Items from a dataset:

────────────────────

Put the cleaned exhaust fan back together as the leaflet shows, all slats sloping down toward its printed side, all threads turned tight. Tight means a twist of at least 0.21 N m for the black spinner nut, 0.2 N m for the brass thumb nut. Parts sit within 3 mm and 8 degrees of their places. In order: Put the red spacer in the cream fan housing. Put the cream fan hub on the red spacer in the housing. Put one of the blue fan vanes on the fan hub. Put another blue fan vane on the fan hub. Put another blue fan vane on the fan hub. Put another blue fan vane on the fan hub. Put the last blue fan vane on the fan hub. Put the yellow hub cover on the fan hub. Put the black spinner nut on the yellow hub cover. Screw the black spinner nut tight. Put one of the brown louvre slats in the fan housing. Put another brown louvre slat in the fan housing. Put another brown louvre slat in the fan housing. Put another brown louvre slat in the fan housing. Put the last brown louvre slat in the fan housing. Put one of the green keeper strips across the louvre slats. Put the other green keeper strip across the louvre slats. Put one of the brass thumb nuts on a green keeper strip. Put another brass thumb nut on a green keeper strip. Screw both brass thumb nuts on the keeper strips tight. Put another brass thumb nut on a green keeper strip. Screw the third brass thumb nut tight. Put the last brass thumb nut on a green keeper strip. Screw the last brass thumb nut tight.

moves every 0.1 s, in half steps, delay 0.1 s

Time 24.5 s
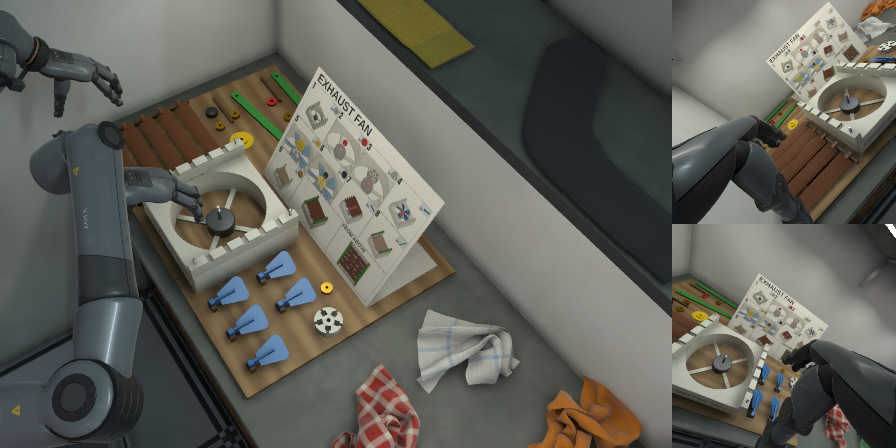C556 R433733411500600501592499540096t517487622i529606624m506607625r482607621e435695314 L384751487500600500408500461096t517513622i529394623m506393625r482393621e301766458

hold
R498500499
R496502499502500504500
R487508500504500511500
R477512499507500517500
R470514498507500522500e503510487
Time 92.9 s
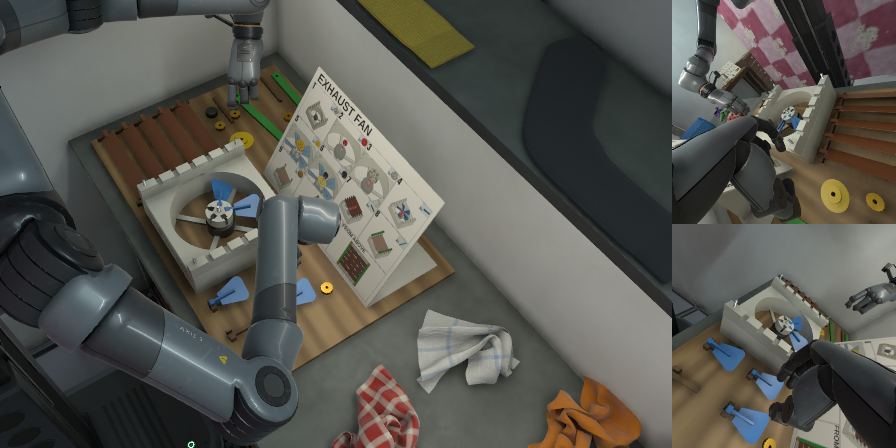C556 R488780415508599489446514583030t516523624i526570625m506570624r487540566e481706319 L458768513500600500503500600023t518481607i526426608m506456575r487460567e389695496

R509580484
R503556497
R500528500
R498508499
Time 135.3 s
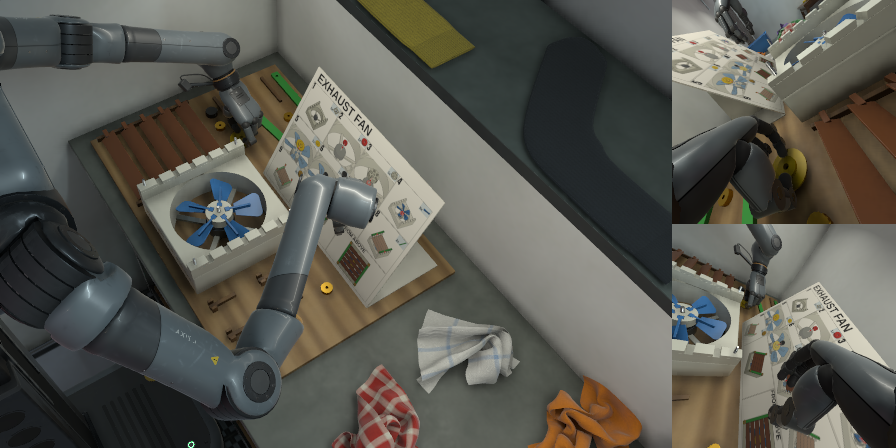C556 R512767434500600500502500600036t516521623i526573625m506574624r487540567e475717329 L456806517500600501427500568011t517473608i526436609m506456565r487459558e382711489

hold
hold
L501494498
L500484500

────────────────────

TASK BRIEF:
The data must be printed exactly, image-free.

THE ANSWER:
Put the cleaned exhaust fan back together as the leaflet shows, all slats sloping down toward its printed side, all threads turned tight. Tight means a twist of at least 0.21 N m for the black spinner nut, 0.2 N m for the brass thumb nut. Parts sit within 3 mm and 8 degrees of their places. In order: Put the red spacer in the cream fan housing. Put the cream fan hub on the red spacer in the housing. Put one of the blue fan vanes on the fan hub. Put another blue fan vane on the fan hub. Put another blue fan vane on the fan hub. Put another blue fan vane on the fan hub. Put the last blue fan vane on the fan hub. Put the yellow hub cover on the fan hub. Put the black spinner nut on the yellow hub cover. Screw the black spinner nut tight. Put one of the brown louvre slats in the fan housing. Put another brown louvre slat in the fan housing. Put another brown louvre slat in the fan housing. Put another brown louvre slat in the fan housing. Put the last brown louvre slat in the fan housing. Put one of the green keeper strips across the louvre slats. Put the other green keeper strip across the louvre slats. Put one of the brass thumb nuts on a green keeper strip. Put another brass thumb nut on a green keeper strip. Screw both brass thumb nuts on the keeper strips tight. Put another brass thumb nut on a green keeper strip. Screw the third brass thumb nut tight. Put the last brass thumb nut on a green keeper strip. Screw the last brass thumb nut tight.

moves every 0.1 s, in half steps, delay 0.1 s

Time 24.5 s
C556 R433733411500600501592499540096t517487622i529606624m506607625r482607621e435695314 L384751487500600500408500461096t517513622i529394623m506393625r482393621e301766458

hold
R498500499
R496502499502500504500
R487508500504500511500
R477512499507500517500
R470514498507500522500e503510487
Time 92.9 s
C556 R488780415508599489446514583030t516523624i526570625m506570624r487540566e481706319 L458768513500600500503500600023t518481607i526426608m506456575r487460567e389695496

R509580484
R503556497
R500528500
R498508499
Time 135.3 s
C556 R512767434500600500502500600036t516521623i526573625m506574624r487540567e475717329 L456806517500600501427500568011t517473608i526436609m506456565r487459558e382711489

hold
hold
L501494498
L500484500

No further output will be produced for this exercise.